Acordam, em conferência, no Tribunal da Relação de Coimbra:

I –

1 - BB, solteira, com os demais sinais dos autos, demandou, no Tribunal do Trabalho de Viseu, a R. «CC», pedindo a final a sua condenação no pagamento da quantia de 6.570,93 Euros, conforme discriminadamente fez constar do item 64º do petitório, acrescida da indemnização por despedimento ilícito e restantes importâncias, também discriminadas, tudo com os devidos juros de mora à taxa de 7%.
Pretextou para o efeito, em síntese útil, que foi admitida ao serviço da R. em Maio de 1999, por tempo indeterminado, para o exercício das funções de escriturária, tendo sido despedida sem fundamento em justa causa em 21.3.2003.

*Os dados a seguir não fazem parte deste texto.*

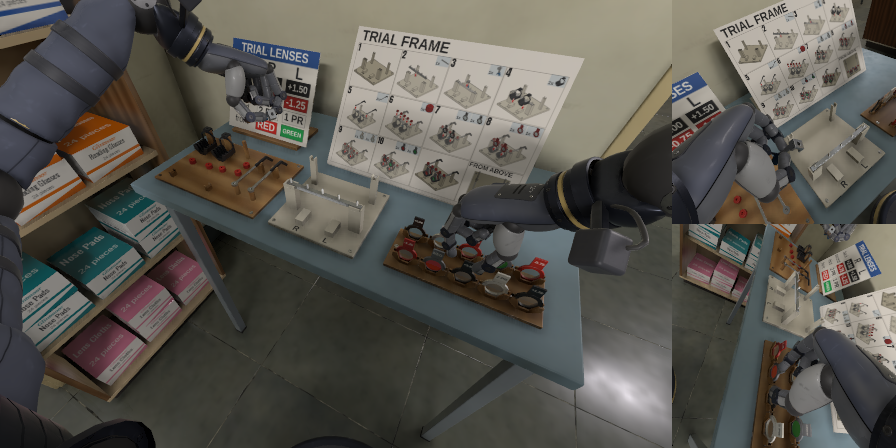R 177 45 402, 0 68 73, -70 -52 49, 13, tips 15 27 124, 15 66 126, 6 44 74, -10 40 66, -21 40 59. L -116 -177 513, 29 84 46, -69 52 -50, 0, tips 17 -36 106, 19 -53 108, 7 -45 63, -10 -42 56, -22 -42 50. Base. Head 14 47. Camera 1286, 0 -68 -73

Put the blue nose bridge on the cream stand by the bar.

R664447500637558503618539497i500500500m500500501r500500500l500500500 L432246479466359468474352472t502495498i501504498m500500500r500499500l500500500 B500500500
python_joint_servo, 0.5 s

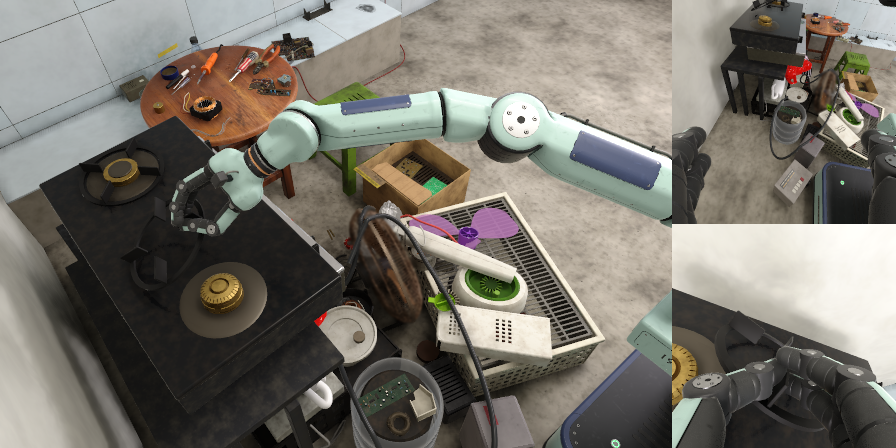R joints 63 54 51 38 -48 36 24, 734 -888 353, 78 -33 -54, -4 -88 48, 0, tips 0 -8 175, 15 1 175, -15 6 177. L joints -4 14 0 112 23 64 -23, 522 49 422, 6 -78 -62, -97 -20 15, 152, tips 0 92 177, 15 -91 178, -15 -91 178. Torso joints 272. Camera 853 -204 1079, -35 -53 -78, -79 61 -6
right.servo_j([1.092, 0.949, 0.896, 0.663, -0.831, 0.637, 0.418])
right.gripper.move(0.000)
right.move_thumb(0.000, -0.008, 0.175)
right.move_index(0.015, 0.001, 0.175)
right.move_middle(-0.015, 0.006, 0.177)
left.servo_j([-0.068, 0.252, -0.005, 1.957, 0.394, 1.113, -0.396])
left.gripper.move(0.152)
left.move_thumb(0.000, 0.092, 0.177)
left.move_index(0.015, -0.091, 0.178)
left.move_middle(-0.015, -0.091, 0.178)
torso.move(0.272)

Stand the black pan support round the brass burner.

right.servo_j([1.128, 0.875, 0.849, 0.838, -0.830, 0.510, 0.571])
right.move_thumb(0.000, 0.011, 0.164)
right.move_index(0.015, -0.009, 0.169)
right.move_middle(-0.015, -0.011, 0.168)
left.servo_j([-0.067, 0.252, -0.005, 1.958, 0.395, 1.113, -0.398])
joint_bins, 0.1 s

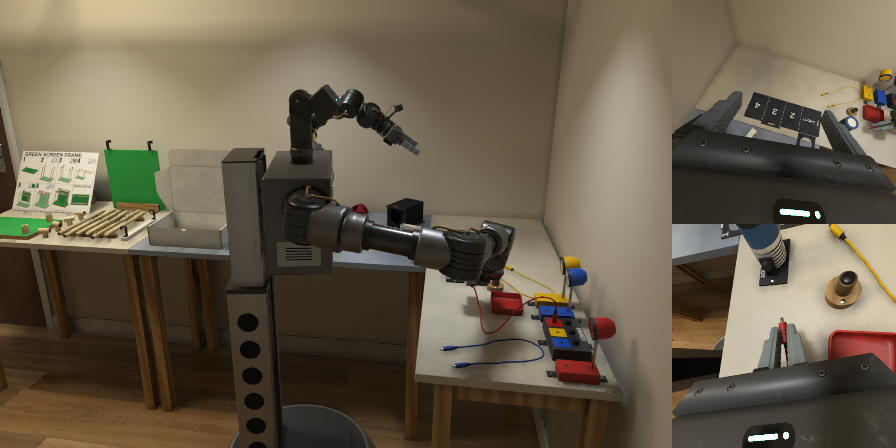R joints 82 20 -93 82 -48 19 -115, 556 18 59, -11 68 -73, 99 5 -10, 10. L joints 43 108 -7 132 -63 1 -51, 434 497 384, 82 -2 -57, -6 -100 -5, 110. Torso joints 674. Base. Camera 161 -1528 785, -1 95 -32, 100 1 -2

2 – Frustrada a tentativa de conciliação a que se procedeu na audiência de partes, e notificada a R. para contestar, sob a cominação de se considerarem confessados os factos articulados pela A., a R. não contestou, tendo sido proferida sentença, nos termos do art. 57º do C.P.T., a condená-la no pagamento à A. da quantia global de 10.151,29 Euros, conforme fls. 46, cujos termos se têm aqui por inteiramente reproduzidos.

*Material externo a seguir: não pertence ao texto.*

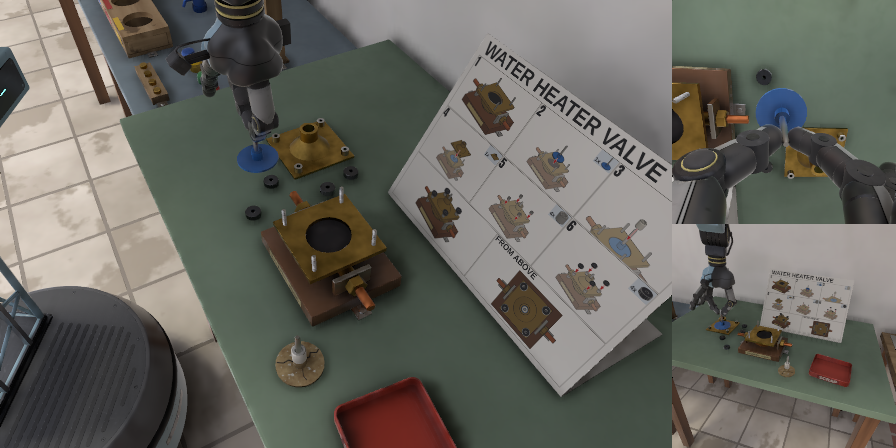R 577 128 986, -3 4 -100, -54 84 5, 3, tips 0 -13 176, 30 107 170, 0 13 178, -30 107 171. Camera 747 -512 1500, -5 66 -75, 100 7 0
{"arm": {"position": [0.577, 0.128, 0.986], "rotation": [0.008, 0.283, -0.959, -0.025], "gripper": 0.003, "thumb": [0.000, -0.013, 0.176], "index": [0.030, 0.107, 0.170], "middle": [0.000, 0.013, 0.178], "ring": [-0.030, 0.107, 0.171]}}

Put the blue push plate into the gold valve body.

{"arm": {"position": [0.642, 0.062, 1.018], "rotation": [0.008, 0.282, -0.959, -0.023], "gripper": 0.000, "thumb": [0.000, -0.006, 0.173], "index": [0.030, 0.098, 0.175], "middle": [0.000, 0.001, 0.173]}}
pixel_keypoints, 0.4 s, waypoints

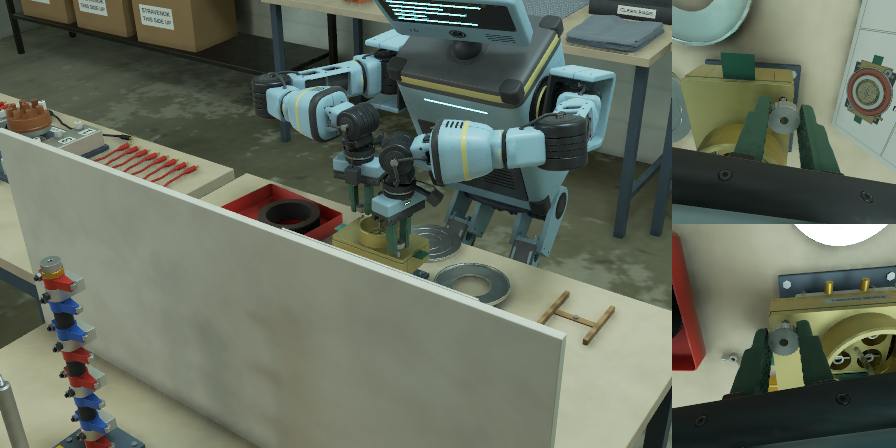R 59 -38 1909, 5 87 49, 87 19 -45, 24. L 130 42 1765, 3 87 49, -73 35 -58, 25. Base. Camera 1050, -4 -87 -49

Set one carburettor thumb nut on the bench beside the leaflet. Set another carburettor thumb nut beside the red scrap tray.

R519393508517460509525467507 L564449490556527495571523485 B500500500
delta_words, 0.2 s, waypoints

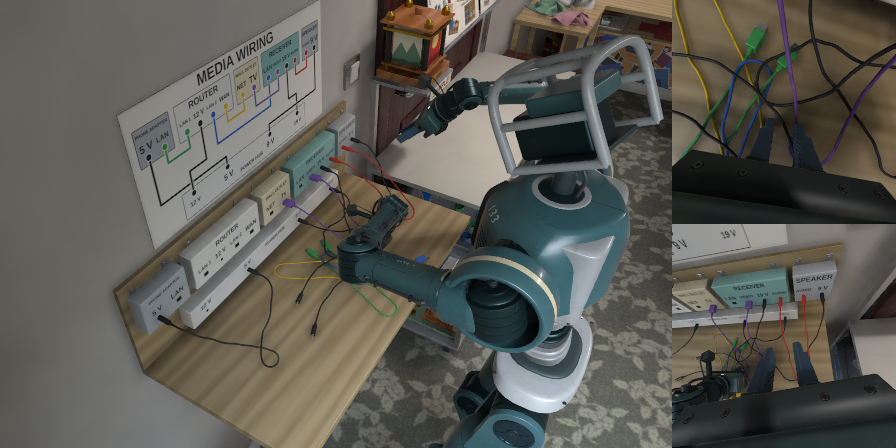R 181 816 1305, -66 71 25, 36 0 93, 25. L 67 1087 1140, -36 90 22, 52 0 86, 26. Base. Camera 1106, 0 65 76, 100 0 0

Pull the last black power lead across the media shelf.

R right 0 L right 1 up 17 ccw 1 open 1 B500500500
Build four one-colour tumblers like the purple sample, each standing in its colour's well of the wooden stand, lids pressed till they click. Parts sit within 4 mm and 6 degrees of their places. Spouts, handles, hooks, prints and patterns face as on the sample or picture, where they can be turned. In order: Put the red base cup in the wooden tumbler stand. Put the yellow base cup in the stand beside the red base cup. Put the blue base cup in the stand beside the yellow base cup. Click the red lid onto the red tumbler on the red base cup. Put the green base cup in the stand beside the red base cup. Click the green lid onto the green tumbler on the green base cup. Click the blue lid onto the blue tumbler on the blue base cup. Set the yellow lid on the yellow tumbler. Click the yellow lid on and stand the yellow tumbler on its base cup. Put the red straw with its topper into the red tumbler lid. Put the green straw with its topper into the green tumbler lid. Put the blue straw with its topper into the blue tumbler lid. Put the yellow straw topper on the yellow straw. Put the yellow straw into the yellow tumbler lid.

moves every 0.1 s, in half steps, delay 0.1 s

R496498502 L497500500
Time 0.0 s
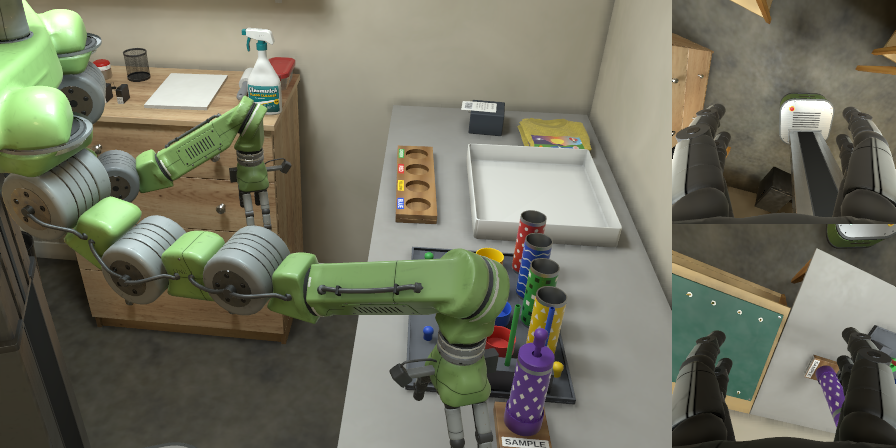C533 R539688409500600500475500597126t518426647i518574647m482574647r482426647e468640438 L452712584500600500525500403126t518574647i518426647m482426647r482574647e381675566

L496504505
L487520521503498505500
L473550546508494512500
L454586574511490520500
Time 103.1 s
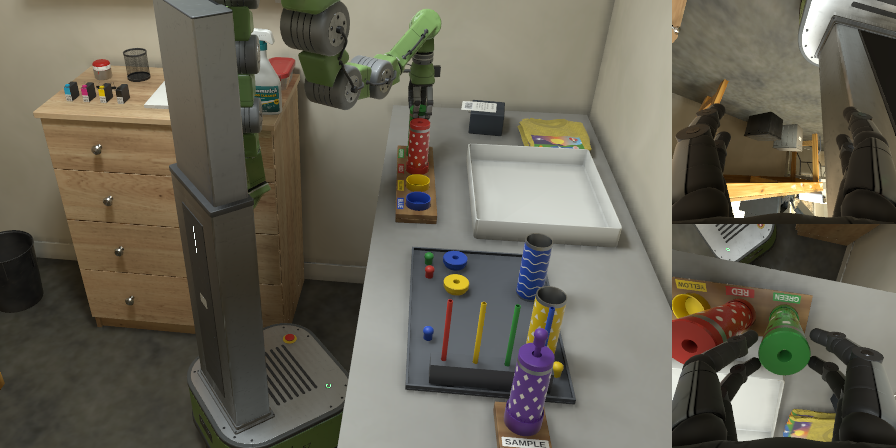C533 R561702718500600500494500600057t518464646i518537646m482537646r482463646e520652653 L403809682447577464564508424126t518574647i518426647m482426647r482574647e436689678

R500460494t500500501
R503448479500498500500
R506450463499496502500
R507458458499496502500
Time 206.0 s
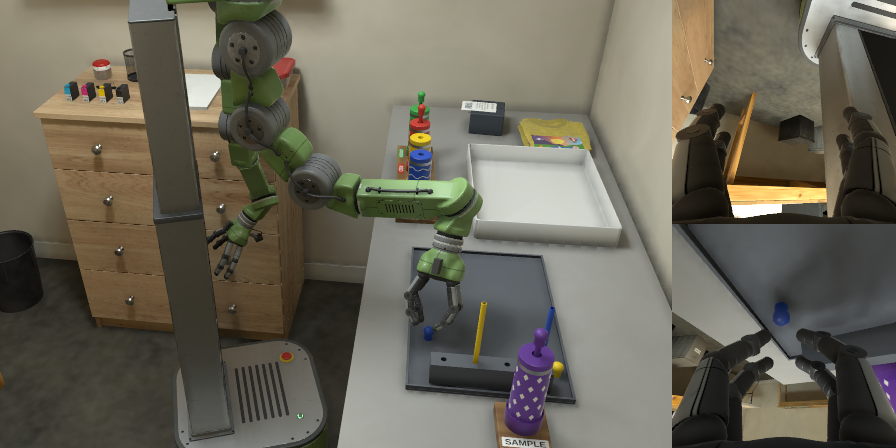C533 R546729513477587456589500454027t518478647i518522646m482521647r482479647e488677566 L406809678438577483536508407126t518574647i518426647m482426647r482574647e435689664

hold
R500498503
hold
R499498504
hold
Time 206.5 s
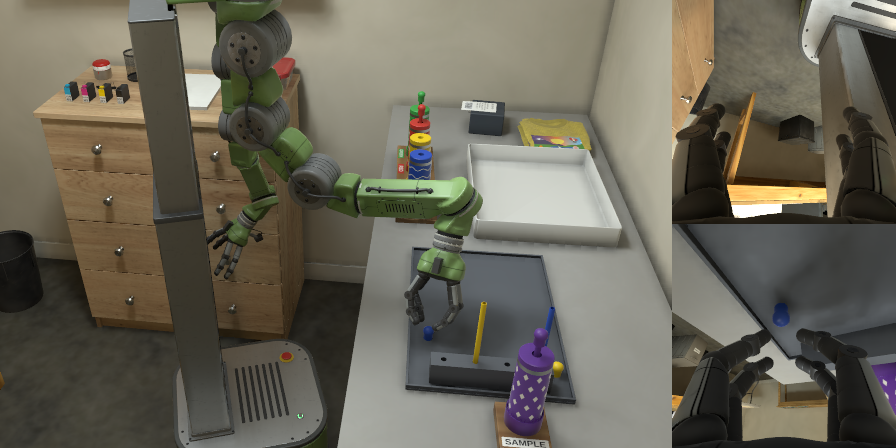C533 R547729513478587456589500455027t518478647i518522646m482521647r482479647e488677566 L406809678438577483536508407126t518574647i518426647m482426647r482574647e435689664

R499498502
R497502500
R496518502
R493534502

3 – Veio a seguir o Exm.º mandatário constituído pela R. alegar, como justificativo do decurso do prazo para a apresentação da contestação, sem que a tenha apresentado, um problema surgido no agendamento efectuado na SEXTA-FEIRA 13, provocado por um eventual vírus informático, que um técnico iria averiguar ter ou não ocorrido, com vista a poder invocar justo impedimento.
4 – Pelo despacho de fls. 63 foi considerado irrelevante para os autos tal requerimento.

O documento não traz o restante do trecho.